Is Honeycomb a monitoring tool?

You may notice that we don’t talk about “monitoring” much, and that’s because we don’t really think of monitoring as what we do, even though it kind of is.

Traditional monitoring relies heavily on predicting how a system may fail and checking for those failures. Traditional graphing involves generating big grids of dashboards that sit on your desktop or your wall, and give you a sense of the health of your system.

That’s not what we do.

Honeycomb is what you do when your monitoring ends.

You still need some simple end-to-end checks for your KPIs, and monitoring for key code paths, but don’t try to “monitor everything” because it’s noisy and impossible. One of two things will happen:

  1. Your e2e checks will tell you that one of your KPIs is not within acceptable range. (So you jump into honeycomb and start asking questions.)
  2. A user tells you something is off, but your KPIs are all within acceptable ranges. (So you jump in to honeycomb and start asking questions.)

You can start at the edge and drill down, or start at the end and trace back; either way, within a half dozen clicks you can usually identify the source of the anomaly.

Honeycomb is a debugger for live production systems.
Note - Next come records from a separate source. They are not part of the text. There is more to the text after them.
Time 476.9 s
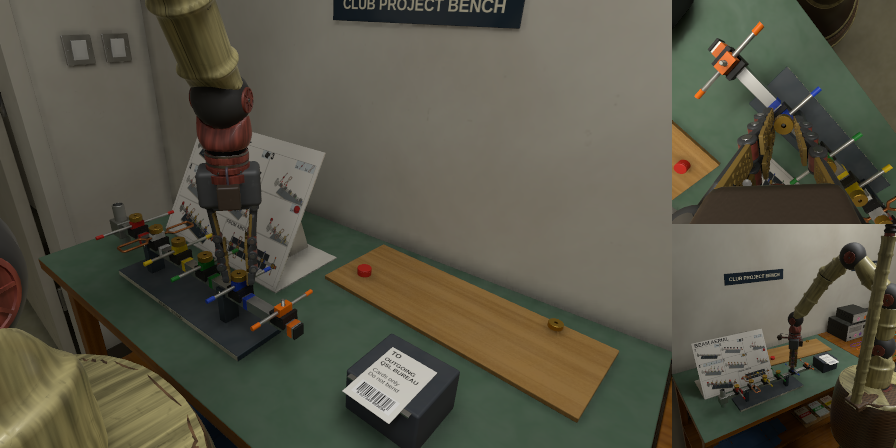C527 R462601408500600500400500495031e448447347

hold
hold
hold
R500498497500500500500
Honeycomb is to your systems like your IDE is to your code. For sufficiently complex systems, you should probably spend roughly equal time in both.

Honeycomb lets you ask questions of your live systems, swiftly and interactively. Often you will spot an outlier or correlation that you weren’t expecting – something that never happens when you’re doing intuition-based debugging instead of data-driven debugging. Validate your guesses swiftly and move on.

This will make you a better engineer. :)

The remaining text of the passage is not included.